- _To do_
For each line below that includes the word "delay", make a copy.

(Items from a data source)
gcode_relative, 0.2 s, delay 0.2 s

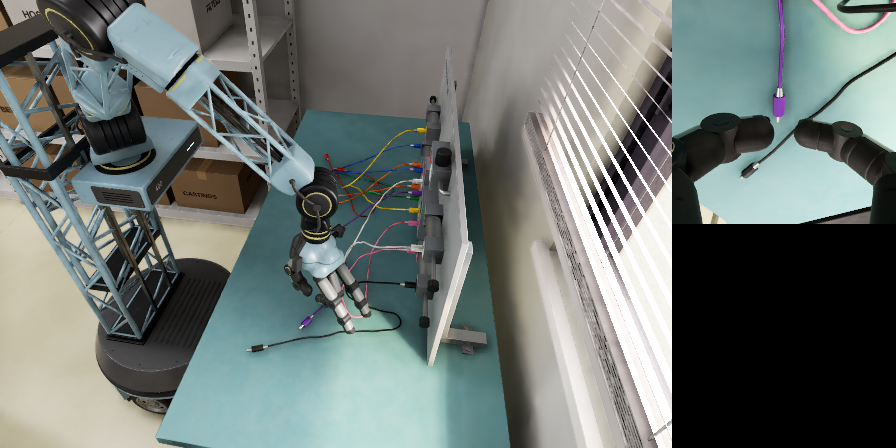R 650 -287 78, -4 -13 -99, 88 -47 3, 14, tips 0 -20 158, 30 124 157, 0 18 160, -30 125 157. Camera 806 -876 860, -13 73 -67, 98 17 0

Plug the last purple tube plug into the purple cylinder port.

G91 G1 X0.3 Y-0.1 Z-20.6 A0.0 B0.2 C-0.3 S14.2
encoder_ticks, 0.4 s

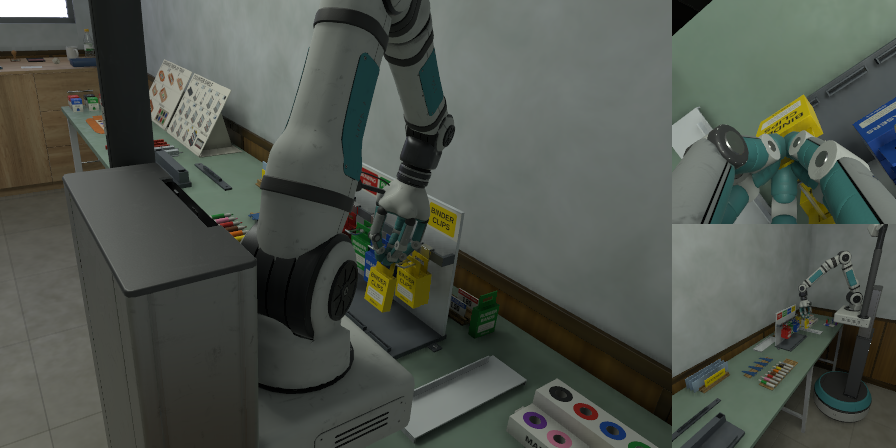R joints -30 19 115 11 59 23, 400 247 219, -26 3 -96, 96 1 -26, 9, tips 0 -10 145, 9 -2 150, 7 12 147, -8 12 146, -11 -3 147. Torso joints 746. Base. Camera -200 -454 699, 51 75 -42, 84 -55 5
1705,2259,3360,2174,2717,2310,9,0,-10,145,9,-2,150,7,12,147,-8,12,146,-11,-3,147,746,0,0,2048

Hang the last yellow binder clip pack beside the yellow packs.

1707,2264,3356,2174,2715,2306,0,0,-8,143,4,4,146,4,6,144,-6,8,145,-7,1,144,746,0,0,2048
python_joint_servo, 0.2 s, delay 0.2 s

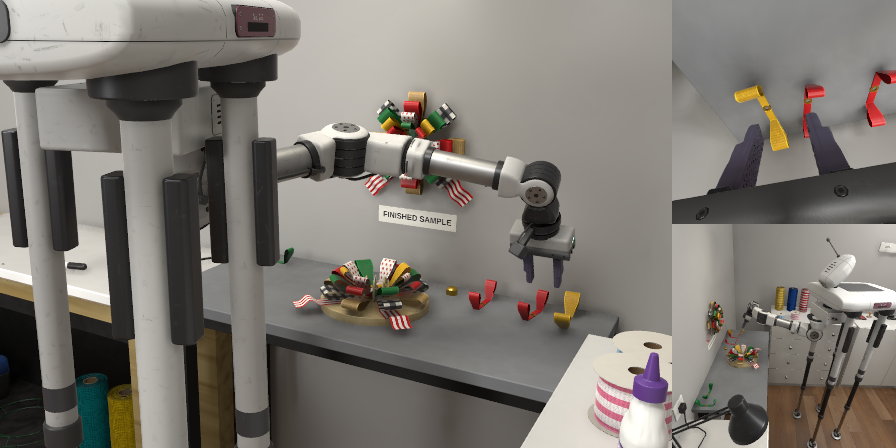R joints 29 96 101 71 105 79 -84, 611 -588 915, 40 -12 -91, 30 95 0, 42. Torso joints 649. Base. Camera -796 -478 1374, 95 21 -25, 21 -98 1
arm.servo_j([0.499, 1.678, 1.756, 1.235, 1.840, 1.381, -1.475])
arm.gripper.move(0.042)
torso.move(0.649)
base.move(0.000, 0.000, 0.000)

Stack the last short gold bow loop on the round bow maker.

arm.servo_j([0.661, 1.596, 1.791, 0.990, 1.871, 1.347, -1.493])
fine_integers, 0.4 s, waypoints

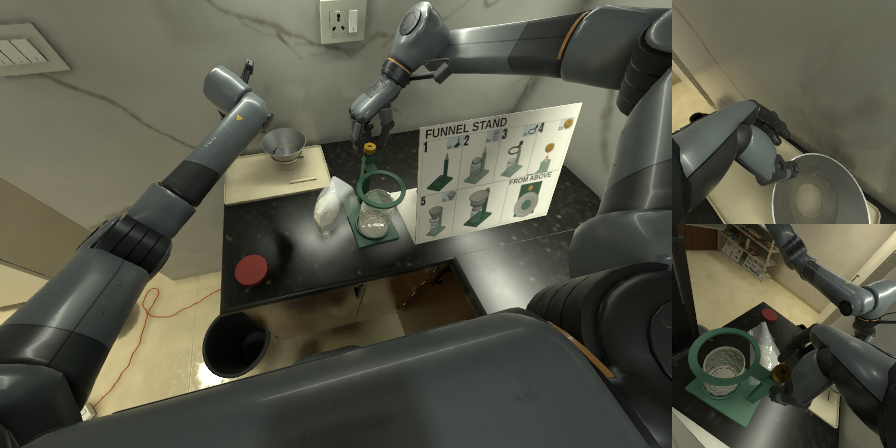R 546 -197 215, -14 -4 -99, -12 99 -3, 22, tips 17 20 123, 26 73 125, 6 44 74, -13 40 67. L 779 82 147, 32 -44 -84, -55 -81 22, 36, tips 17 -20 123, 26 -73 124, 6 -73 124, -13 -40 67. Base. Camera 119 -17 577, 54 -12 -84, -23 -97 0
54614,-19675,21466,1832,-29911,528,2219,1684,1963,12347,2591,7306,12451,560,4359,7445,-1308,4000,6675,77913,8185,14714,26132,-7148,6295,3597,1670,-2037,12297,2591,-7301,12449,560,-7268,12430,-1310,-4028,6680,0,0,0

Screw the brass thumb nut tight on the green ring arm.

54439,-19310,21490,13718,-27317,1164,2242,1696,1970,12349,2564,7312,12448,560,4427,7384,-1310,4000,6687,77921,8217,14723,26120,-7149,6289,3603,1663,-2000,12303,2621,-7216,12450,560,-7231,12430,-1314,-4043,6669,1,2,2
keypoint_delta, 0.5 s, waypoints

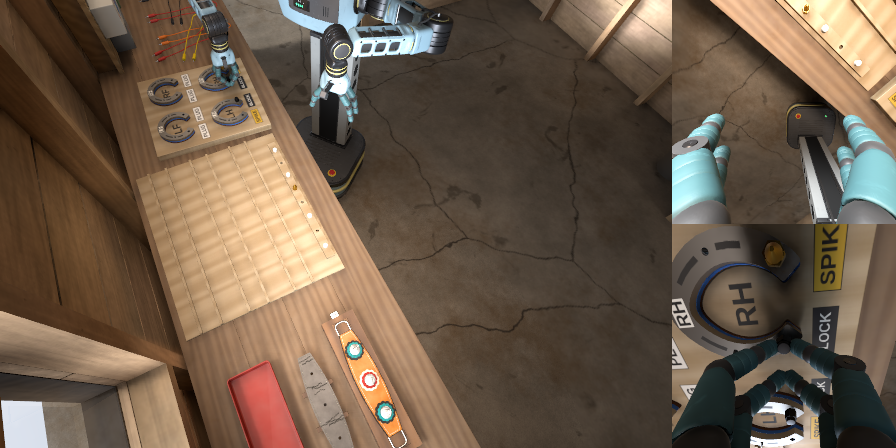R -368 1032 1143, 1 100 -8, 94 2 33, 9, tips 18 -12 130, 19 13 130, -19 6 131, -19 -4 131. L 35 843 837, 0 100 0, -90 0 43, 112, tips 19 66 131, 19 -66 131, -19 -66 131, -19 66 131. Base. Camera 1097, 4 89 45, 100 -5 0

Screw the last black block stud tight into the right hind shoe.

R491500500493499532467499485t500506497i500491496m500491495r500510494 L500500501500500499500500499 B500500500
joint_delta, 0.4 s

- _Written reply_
gcode_relative, 0.2 s, delay 0.2 s
python_joint_servo, 0.2 s, delay 0.2 s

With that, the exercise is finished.